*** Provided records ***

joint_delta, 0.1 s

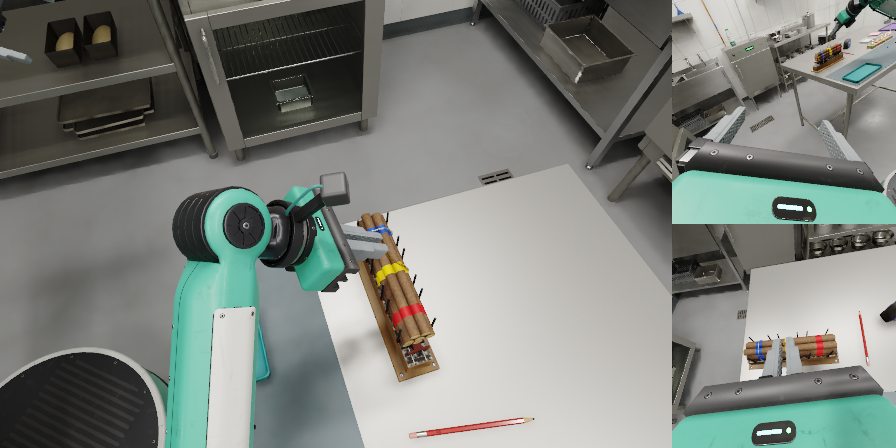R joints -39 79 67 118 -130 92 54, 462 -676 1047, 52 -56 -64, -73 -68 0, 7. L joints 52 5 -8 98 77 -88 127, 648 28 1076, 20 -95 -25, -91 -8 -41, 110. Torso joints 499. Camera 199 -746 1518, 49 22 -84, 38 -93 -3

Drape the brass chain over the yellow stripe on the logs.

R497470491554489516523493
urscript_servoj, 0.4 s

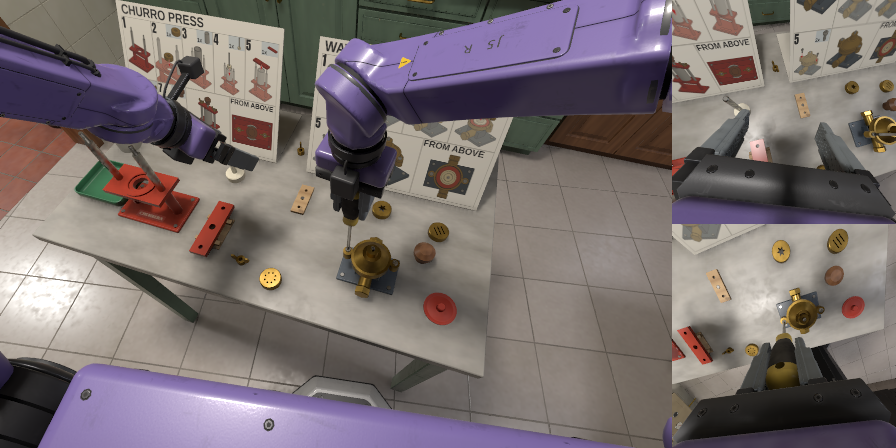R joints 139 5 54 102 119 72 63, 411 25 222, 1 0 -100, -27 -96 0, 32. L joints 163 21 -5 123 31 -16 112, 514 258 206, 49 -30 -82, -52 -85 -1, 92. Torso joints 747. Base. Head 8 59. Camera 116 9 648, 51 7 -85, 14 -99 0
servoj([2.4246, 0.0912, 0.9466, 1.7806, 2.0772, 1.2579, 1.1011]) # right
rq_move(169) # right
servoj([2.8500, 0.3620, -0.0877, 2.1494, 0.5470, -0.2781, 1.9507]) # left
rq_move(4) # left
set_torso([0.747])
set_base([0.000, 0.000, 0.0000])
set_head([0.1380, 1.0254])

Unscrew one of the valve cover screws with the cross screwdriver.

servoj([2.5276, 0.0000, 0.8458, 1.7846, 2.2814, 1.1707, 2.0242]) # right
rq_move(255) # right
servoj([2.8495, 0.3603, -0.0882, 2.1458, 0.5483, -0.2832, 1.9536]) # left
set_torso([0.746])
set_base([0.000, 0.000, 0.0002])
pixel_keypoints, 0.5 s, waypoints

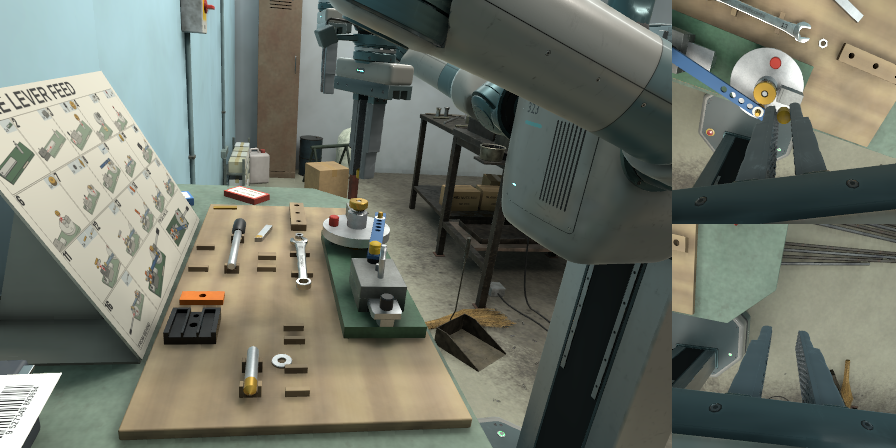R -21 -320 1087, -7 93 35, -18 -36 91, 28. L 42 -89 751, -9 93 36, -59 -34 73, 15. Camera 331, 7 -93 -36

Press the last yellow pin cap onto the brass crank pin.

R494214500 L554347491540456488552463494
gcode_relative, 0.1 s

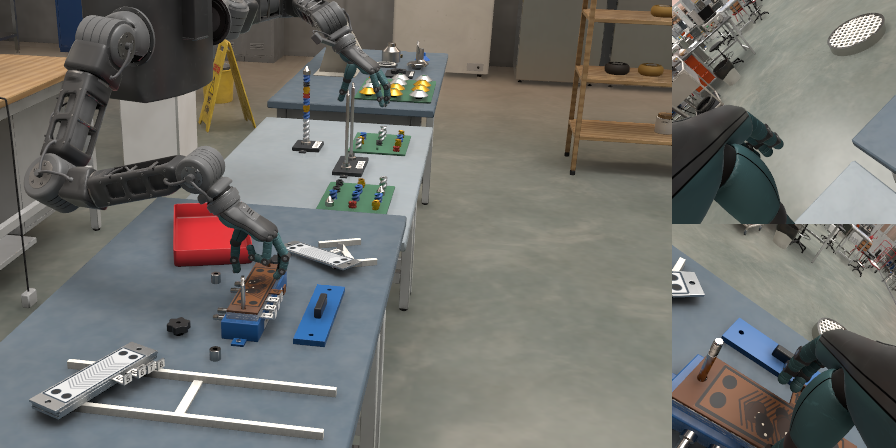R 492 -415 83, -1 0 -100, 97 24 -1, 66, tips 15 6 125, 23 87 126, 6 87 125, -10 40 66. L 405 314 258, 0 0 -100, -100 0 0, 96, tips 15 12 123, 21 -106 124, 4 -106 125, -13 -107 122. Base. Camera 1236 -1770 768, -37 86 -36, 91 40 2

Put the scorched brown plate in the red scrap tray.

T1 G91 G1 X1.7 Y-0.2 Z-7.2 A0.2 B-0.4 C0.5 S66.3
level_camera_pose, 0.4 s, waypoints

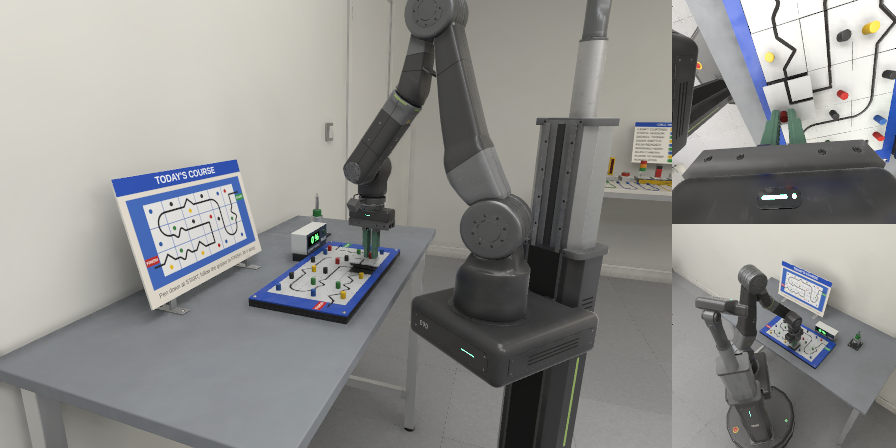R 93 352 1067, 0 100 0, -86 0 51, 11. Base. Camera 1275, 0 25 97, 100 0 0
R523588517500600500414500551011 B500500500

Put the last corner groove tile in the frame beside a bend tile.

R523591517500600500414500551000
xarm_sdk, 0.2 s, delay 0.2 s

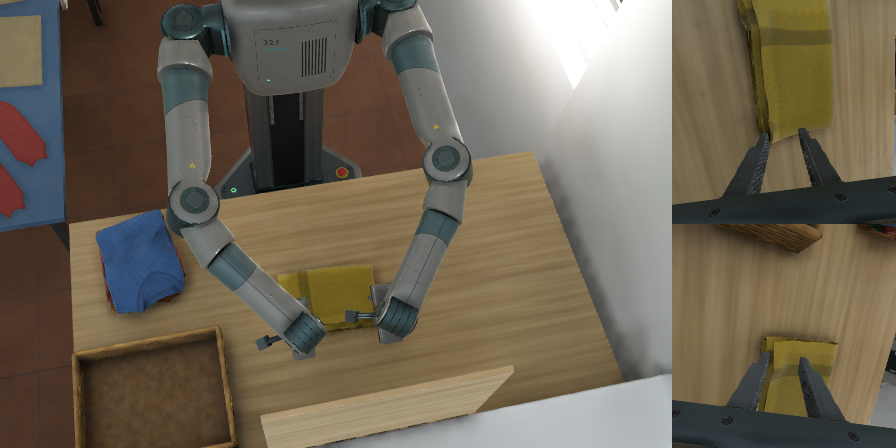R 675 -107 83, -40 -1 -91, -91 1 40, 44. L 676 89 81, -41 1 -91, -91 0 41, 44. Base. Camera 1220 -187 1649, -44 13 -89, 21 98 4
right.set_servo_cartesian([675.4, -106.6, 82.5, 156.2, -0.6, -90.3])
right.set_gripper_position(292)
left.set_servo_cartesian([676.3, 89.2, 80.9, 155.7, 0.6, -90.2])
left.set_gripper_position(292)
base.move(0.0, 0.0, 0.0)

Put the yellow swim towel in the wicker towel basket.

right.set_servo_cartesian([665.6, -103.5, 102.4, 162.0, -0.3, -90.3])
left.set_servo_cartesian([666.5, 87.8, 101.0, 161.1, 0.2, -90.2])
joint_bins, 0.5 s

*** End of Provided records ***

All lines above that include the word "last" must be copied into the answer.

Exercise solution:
Press the last yellow pin cap onto the brass crank pin.
Put the last corner groove tile in the frame beside a bend tile.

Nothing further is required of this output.